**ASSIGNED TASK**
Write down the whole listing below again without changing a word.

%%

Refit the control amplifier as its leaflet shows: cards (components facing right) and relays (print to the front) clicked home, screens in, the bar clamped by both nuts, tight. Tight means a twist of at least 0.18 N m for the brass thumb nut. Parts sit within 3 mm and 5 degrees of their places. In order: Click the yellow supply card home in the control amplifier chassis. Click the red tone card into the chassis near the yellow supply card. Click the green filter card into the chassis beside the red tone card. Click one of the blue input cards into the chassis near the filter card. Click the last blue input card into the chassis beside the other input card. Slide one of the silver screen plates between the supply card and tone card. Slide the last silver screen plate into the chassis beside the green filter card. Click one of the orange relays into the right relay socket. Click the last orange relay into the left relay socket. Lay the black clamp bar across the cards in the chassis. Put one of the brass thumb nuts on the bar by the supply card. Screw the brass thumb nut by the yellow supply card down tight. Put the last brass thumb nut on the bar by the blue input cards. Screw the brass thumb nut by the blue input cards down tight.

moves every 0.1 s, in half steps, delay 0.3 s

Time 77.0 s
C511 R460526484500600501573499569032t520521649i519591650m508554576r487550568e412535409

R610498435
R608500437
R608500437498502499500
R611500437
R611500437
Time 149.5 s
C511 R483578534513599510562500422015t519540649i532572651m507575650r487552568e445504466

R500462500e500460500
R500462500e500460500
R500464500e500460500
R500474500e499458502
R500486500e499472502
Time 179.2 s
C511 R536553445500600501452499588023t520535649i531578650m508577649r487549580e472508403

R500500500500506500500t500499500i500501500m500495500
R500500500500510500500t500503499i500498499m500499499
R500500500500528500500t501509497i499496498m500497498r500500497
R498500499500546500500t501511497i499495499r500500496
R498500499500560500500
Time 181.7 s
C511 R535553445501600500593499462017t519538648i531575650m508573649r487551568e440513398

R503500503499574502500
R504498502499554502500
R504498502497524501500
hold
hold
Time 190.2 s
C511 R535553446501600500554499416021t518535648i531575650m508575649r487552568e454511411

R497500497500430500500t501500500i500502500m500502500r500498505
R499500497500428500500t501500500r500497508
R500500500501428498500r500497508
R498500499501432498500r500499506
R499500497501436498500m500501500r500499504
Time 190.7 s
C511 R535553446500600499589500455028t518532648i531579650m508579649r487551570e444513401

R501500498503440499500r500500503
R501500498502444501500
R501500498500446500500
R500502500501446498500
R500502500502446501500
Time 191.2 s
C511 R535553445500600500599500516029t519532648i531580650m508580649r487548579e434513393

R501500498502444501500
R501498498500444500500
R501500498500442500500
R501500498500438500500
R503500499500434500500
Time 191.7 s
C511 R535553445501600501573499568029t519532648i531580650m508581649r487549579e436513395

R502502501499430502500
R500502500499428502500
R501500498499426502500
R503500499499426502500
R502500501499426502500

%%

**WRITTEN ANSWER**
Refit the control amplifier as its leaflet shows: cards (components facing right) and relays (print to the front) clicked home, screens in, the bar clamped by both nuts, tight. Tight means a twist of at least 0.18 N m for the brass thumb nut. Parts sit within 3 mm and 5 degrees of their places. In order: Click the yellow supply card home in the control amplifier chassis. Click the red tone card into the chassis near the yellow supply card. Click the green filter card into the chassis beside the red tone card. Click one of the blue input cards into the chassis near the filter card. Click the last blue input card into the chassis beside the other input card. Slide one of the silver screen plates between the supply card and tone card. Slide the last silver screen plate into the chassis beside the green filter card. Click one of the orange relays into the right relay socket. Click the last orange relay into the left relay socket. Lay the black clamp bar across the cards in the chassis. Put one of the brass thumb nuts on the bar by the supply card. Screw the brass thumb nut by the yellow supply card down tight. Put the last brass thumb nut on the bar by the blue input cards. Screw the brass thumb nut by the blue input cards down tight.

moves every 0.1 s, in half steps, delay 0.3 s

Time 77.0 s
C511 R460526484500600501573499569032t520521649i519591650m508554576r487550568e412535409

R610498435
R608500437
R608500437498502499500
R611500437
R611500437
Time 149.5 s
C511 R483578534513599510562500422015t519540649i532572651m507575650r487552568e445504466

R500462500e500460500
R500462500e500460500
R500464500e500460500
R500474500e499458502
R500486500e499472502
Time 179.2 s
C511 R536553445500600501452499588023t520535649i531578650m508577649r487549580e472508403

R500500500500506500500t500499500i500501500m500495500
R500500500500510500500t500503499i500498499m500499499
R500500500500528500500t501509497i499496498m500497498r500500497
R498500499500546500500t501511497i499495499r500500496
R498500499500560500500
Time 181.7 s
C511 R535553445501600500593499462017t519538648i531575650m508573649r487551568e440513398

R503500503499574502500
R504498502499554502500
R504498502497524501500
hold
hold
Time 190.2 s
C511 R535553446501600500554499416021t518535648i531575650m508575649r487552568e454511411

R497500497500430500500t501500500i500502500m500502500r500498505
R499500497500428500500t501500500r500497508
R500500500501428498500r500497508
R498500499501432498500r500499506
R499500497501436498500m500501500r500499504
Time 190.7 s
C511 R535553446500600499589500455028t518532648i531579650m508579649r487551570e444513401

R501500498503440499500r500500503
R501500498502444501500
R501500498500446500500
R500502500501446498500
R500502500502446501500
Time 191.2 s
C511 R535553445500600500599500516029t519532648i531580650m508580649r487548579e434513393

R501500498502444501500
R501498498500444500500
R501500498500442500500
R501500498500438500500
R503500499500434500500
Time 191.7 s
C511 R535553445501600501573499568029t519532648i531580650m508581649r487549579e436513395

R502502501499430502500
R500502500499428502500
R501500498499426502500
R503500499499426502500
R502500501499426502500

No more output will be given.